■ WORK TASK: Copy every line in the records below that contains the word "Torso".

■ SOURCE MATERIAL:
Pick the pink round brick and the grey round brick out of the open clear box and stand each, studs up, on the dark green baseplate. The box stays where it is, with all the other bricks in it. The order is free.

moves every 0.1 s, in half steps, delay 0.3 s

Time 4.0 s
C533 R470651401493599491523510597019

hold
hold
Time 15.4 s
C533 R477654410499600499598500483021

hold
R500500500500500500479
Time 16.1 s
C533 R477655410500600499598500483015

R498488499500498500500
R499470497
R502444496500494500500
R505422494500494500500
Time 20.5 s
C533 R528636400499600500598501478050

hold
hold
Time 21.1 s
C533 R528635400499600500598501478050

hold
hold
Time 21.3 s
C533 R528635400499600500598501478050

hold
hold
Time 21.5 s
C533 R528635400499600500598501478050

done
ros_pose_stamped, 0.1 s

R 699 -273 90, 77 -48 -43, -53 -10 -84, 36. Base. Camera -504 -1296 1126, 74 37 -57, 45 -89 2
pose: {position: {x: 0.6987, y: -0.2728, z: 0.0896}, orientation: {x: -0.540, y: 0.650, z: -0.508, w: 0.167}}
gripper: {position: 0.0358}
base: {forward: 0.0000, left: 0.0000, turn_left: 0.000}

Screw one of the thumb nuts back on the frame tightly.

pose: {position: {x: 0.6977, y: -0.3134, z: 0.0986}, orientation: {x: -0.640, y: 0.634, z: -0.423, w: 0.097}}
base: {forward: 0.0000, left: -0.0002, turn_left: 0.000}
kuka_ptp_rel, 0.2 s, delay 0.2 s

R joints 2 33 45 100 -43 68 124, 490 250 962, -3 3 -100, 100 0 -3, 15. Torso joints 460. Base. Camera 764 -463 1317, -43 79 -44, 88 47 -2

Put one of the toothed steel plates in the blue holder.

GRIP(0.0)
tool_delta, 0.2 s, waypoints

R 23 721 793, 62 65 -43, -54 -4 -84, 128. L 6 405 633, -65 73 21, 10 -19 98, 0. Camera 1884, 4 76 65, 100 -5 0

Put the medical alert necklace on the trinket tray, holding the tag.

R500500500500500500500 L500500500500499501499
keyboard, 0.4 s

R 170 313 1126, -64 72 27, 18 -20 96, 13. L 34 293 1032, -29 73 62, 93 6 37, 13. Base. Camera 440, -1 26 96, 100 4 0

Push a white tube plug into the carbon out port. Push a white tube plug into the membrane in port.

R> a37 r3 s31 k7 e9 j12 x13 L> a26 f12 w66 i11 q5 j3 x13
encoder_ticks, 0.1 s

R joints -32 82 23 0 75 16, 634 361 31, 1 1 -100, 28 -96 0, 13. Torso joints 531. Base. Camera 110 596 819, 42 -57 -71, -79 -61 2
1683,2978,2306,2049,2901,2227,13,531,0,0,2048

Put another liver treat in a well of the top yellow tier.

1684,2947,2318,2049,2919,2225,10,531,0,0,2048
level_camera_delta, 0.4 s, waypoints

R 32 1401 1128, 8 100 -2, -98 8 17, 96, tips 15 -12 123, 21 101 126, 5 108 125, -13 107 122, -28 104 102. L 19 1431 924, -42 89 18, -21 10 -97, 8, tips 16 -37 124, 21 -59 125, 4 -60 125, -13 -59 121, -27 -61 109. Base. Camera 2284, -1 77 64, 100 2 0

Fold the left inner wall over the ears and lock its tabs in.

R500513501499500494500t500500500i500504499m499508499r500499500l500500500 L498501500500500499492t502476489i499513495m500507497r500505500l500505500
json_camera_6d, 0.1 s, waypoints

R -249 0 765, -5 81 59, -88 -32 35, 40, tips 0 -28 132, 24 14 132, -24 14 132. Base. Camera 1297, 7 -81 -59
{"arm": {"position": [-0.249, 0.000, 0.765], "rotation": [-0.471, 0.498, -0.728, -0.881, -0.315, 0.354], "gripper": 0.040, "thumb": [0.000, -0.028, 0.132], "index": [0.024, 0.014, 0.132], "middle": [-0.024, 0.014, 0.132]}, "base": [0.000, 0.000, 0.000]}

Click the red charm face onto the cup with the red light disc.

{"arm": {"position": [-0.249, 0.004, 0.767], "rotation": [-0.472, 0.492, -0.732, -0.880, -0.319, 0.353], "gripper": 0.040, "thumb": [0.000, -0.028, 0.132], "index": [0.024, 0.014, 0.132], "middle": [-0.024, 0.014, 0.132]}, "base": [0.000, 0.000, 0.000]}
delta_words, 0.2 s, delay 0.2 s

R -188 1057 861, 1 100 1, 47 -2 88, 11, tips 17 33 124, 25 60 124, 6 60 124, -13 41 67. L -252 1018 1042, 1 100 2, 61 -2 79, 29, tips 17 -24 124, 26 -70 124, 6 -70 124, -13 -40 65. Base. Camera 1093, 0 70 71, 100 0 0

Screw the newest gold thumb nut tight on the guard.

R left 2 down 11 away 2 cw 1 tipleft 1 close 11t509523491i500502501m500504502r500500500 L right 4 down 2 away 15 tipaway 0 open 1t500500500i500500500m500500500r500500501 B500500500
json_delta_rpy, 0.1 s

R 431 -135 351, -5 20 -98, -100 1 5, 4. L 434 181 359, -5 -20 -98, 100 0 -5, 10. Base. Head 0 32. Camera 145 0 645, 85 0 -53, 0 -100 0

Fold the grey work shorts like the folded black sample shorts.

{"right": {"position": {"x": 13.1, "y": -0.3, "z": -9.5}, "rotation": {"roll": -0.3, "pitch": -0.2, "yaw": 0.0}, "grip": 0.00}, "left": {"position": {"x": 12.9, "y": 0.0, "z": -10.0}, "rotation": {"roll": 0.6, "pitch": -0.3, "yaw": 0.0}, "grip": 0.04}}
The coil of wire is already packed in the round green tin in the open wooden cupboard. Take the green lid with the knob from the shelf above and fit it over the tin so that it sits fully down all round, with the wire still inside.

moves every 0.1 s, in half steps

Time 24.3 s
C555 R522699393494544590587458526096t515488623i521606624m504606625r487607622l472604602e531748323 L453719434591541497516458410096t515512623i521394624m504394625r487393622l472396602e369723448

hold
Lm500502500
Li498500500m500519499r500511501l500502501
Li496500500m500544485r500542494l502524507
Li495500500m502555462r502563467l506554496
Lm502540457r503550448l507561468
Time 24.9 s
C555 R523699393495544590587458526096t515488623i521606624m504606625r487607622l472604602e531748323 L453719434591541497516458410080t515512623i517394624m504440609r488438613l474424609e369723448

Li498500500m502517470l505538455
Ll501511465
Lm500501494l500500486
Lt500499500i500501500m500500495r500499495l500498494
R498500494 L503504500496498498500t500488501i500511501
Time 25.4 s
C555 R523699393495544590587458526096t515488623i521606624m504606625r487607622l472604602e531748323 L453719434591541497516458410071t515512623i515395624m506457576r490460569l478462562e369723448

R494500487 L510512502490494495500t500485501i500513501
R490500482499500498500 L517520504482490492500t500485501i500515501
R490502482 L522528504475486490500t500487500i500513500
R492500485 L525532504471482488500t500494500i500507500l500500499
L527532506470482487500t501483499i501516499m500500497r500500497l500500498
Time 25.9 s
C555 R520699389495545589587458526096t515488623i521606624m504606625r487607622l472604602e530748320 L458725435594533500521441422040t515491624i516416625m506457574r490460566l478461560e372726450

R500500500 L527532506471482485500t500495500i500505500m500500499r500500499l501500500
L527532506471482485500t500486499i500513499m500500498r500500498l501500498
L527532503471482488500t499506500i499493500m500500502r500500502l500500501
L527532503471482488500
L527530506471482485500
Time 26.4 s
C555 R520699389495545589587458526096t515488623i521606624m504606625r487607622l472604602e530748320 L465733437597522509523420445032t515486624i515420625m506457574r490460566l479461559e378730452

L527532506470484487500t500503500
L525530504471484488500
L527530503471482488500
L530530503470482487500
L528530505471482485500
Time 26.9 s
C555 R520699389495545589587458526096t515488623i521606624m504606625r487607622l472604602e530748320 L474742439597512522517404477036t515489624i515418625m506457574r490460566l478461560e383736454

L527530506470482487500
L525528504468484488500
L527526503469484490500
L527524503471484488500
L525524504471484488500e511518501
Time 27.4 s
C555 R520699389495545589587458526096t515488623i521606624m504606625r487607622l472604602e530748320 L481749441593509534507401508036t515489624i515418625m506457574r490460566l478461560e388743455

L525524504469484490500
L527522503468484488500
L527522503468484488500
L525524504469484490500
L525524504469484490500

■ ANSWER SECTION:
R joints 2 33 45 100 -43 68 124, 490 250 962, -3 3 -100, 100 0 -3, 15. Torso joints 460. Base. Camera 764 -463 1317, -43 79 -44, 88 47 -2
R joints -32 82 23 0 75 16, 634 361 31, 1 1 -100, 28 -96 0, 13. Torso joints 531. Base. Camera 110 596 819, 42 -57 -71, -79 -61 2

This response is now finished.